Zorian did not ask Alanic what he wanted. He already knew. He reached out mentally towards Jornak. The young lawyer actually had rudimentary mental defenses, but this was not something that could stop Zorian. He punched through those defenses as if they were paper and pressed down on the man’s mind.

Jornak’s eyes widened like saucers as he realized what was happening.

“Answer the questions,” Zorian commanded.

“N-no!” Jornak protested. “This… this is illegal! I’ll… damn it. Damn it!”

“Did you kill Veyers?” Zorian asked, just to be sure.

“I didn’t kill him! I didn’t kill anyone! I already said I just found him dead one day! It’s the truth!”

“What was he doing in your home?” Zorian asked.

“That’s… we were friends,” Jornak said, gritting his teeth.

“A friendship between a 15-year-old-boy and a 25-year-old man like you?” Alanic commented lightly. “Who is it that likes them young, again?”

“You people…” Jornak hissed angrily at him. He took a deep breath and forcibly calmed himself down. “Look… I promise to tell you the whole story. Just… release me from your mental compulsion. It’s hard to think with this thing muddying my thoughts.”

Zorian gave Alanic a questioning glance. Alanic nodded for him to do as Jornak said, apparently willing to give the man a chance. Fair enough. He supposed they could always repeat the procedure if Jornak became uncooperative later on.

“I’m still keeping an eye on your surface thoughts,” Zorian told him as he released the compulsion to make him talk. “So don’t try to lie to us.”

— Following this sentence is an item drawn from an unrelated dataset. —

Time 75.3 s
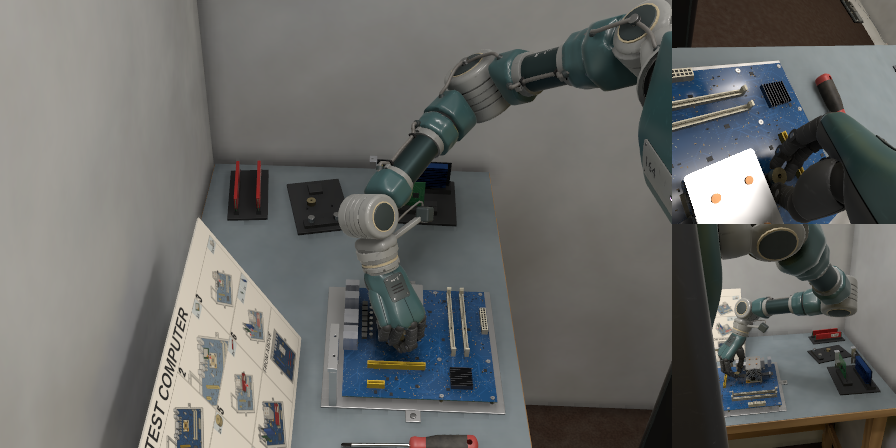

“I don’t have to lie!” Jornak snapped at him. “This whole thing is just… damn it, Veyers! Even when dead, he still makes trouble for me.”

“Yeah, he has that effect on people,” Zach said with a sagely nod.

Jornak ignored that comment, gathering his thoughts for a moment.

“Alright,” Jornak said. “So, I met Veyers almost a year ago when he came to talk to me about his legal options in regards to his… situation… in his House. I empathized with him then. What happened to him reminded me a little of myself. I too have had my birthright stolen from me.”

“Really?” Zach asked curiously.

“I don’t want to talk about it and I ask you to be merciful and not force me,” Jornak said. “It has nothing to do with this, and you can find out most of it through public documents. It’s not like I’ve ever hid my grievances, after all.”

“Just give us the short version,” Alanic said.

Jornak gave him a hateful look, but after glancing at Zorian for a second he decided to humor the scarred battle-priest anyway.

“In short, I was a relative of a small House that went extinct some time ago. Although not a true member of the House, I was the closest thing to a descendant and I was supposed to inherit their wealth and properties… but then a new claimant suddenly appeared, completely out of nowhere, claiming even closer relations. His proof of his lineage was painfully fake and all the documents obvious forgeries, but he was better connected than me and in the end, courts assigned everything to him and left me with nothing.”

“I see,” Alanic said. “And so you saw young Veyers coming to you for help and felt touched by this young man that was seeing his legacy usurped from him by branch members of his House.”

“Yes, precisely,” Jornak said. “In truth, I couldn’t help him much. Formal Houses like his own are given a lot of leeway in how they govern themselves internally, and general law is only somewhat applicable to his situation. Still, the boy seemed to appreciate my advice, and the fact that I cared… which not many people around him did, if he was to be believed.”

“And him coming to live inside your home…?” Zorian prompted.

“That… you know he was expelled from his school?” Jornak said, frowning. “Well, he didn’t want to go back to his family after that. After wandering all over the city to cool down, he came over to my house and beggedme to house him for a few days. He said he needed a place to hide for a while and think about what to do about things. How could I refuse?”

“That’s very generous of you, and I mean that sincerely,” Zorian said. “But how does that lead to his body being stuffed into your icebox?”

“That… I didn’t know what to do, okay!?” Jornak said, becoming agitated. “I just came into his guest room one morning to see why he missed breakfast and found him dead. I didn’t know what to do! Despite all his problems, he was still a noble and House Boranova would never take this lying down. He died in my home and the wards didn’t register any intruder at all. How would I possibly explain this? I empathize with the boy, but I don’t want to ruin my life for him! Haven’t I suffered enough!?”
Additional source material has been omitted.